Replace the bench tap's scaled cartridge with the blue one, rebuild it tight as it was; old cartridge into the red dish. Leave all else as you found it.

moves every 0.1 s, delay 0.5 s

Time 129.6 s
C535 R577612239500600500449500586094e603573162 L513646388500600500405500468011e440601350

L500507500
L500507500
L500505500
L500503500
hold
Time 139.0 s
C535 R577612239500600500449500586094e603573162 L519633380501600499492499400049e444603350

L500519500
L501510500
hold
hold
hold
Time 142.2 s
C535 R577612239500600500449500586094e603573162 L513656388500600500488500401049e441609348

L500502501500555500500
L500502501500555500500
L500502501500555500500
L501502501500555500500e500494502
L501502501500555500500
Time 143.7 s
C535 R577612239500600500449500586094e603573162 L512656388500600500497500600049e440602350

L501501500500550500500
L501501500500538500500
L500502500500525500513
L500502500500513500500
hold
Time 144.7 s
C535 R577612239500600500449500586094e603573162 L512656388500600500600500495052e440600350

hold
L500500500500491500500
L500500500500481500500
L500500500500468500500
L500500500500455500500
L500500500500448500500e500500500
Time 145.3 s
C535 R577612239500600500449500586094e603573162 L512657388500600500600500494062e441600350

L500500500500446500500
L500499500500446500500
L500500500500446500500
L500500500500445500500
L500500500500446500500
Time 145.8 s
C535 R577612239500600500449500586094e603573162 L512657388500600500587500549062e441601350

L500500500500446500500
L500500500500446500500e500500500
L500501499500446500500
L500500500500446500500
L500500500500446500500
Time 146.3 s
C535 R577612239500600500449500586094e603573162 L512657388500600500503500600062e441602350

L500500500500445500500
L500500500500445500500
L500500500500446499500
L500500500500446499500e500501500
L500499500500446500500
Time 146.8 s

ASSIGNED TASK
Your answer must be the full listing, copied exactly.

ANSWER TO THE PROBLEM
Replace the bench tap's scaled cartridge with the blue one, rebuild it tight as it was; old cartridge into the red dish. Leave all else as you found it.

moves every 0.1 s, delay 0.5 s

Time 129.6 s
C535 R577612239500600500449500586094e603573162 L513646388500600500405500468011e440601350

L500507500
L500507500
L500505500
L500503500
hold
Time 139.0 s
C535 R577612239500600500449500586094e603573162 L519633380501600499492499400049e444603350

L500519500
L501510500
hold
hold
hold
Time 142.2 s
C535 R577612239500600500449500586094e603573162 L513656388500600500488500401049e441609348

L500502501500555500500
L500502501500555500500
L500502501500555500500
L501502501500555500500e500494502
L501502501500555500500
Time 143.7 s
C535 R577612239500600500449500586094e603573162 L512656388500600500497500600049e440602350

L501501500500550500500
L501501500500538500500
L500502500500525500513
L500502500500513500500
hold
Time 144.7 s
C535 R577612239500600500449500586094e603573162 L512656388500600500600500495052e440600350

hold
L500500500500491500500
L500500500500481500500
L500500500500468500500
L500500500500455500500
L500500500500448500500e500500500
Time 145.3 s
C535 R577612239500600500449500586094e603573162 L512657388500600500600500494062e441600350

L500500500500446500500
L500499500500446500500
L500500500500446500500
L500500500500445500500
L500500500500446500500
Time 145.8 s
C535 R577612239500600500449500586094e603573162 L512657388500600500587500549062e441601350

L500500500500446500500
L500500500500446500500e500500500
L500501499500446500500
L500500500500446500500
L500500500500446500500
Time 146.3 s
C535 R577612239500600500449500586094e603573162 L512657388500600500503500600062e441602350

L500500500500445500500
L500500500500445500500
L500500500500446499500
L500500500500446499500e500501500
L500499500500446500500
Time 146.8 s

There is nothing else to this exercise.